Since the latest already happened to me in a production environment, I had to look for a more reliable alternative so I decided to use php's file_get_contents to scrape the video link from an own-hosted PHP module.

I basically followed the same logic proposed by @ProllyGeek but translated to PHP so:

The getVideoLink.php module :

<?php
header('Content-Type: text/html; charset=utf-8');
function clean_input($data){
    $data = trim($data);
    $data = stripslashes($data);
    $data = strip_tags($data);
    $data = htmlspecialchars($data);
    return $data;
};
$instalink = clean_input( $_GET['instalink'] );    
if (!empty($instalink)) {
    $response = clean_input( @ file_get_contents( $instalink ) );
    $start_position = strpos( $response ,'video_url&quot;:&quot;' ); // the start position
    $start_positionlength = strlen('video_url&quot;:&quot;'); // string length to trim before
    $end_position = strpos($response ,'&quot;,&quot;usertags'); // the end position
    $mp4_link = substr( $response, ( $start_position + $start_positionlength ), ( $end_position - ( $start_position + $start_positionlength ) ) );
    echo $mp4_link;
};
?>

Of course, you may need to analyze the response manually to know what you are looking for.

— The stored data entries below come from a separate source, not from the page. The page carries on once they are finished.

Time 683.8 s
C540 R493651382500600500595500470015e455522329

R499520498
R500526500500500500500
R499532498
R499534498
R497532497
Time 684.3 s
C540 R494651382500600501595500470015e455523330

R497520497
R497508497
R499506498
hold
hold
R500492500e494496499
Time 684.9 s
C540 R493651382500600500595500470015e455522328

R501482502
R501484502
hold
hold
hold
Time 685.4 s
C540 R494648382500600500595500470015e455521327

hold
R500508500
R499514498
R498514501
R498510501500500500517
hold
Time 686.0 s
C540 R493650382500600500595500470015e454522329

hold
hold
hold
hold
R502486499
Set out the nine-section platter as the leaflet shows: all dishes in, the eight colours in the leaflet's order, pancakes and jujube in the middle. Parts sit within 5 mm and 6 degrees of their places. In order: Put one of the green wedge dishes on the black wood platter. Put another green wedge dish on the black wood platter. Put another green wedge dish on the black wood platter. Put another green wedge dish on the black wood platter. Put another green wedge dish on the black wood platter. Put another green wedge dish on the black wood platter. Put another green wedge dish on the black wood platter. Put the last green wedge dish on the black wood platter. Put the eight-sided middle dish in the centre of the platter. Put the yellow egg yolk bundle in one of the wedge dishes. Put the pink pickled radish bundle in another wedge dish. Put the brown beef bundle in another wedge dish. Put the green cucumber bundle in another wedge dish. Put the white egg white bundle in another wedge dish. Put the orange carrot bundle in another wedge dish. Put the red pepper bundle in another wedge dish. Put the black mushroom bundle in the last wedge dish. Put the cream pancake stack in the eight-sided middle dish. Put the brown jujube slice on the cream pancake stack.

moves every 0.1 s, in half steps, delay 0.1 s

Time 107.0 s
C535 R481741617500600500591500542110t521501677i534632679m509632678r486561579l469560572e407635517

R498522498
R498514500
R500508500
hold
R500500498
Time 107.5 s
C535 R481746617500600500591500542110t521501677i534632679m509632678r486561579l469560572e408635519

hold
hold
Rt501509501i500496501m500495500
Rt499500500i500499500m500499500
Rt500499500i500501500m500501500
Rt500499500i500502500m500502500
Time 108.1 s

Then the AJAX call to the PHP module from my main page :

var instaLink = "http://instagram.com/p/mOFsFhAp4f/"; // the Coca Cola video link
jQuery(document).ready(function ($) {
    $.ajax({
        url: "getVideoLink.php?instalink="+instaLink,
        dataType : "html",
        cache : false,
        success : function (data) {
            console.log(data); // returns http://distilleryvesper3-15.ak.instagram.com/b0ce80e6b91111e3a16a122b8b9af17f_101.mp4
        },
        error : function () {
            console.log("error in ajax");
        }
    });
}); // ready 

It's assumed your host supports php to use this method.


EDIT [November 19, 2014]

I have modified the getVideoLink.php module (now getInstaLinkJSON.php) to actually get the JSON information from an specific Instagram media link like http://instagram.com/p/mOFsFhAp4f/

This is much more useful than just scraping the video's URL and can be used for images too.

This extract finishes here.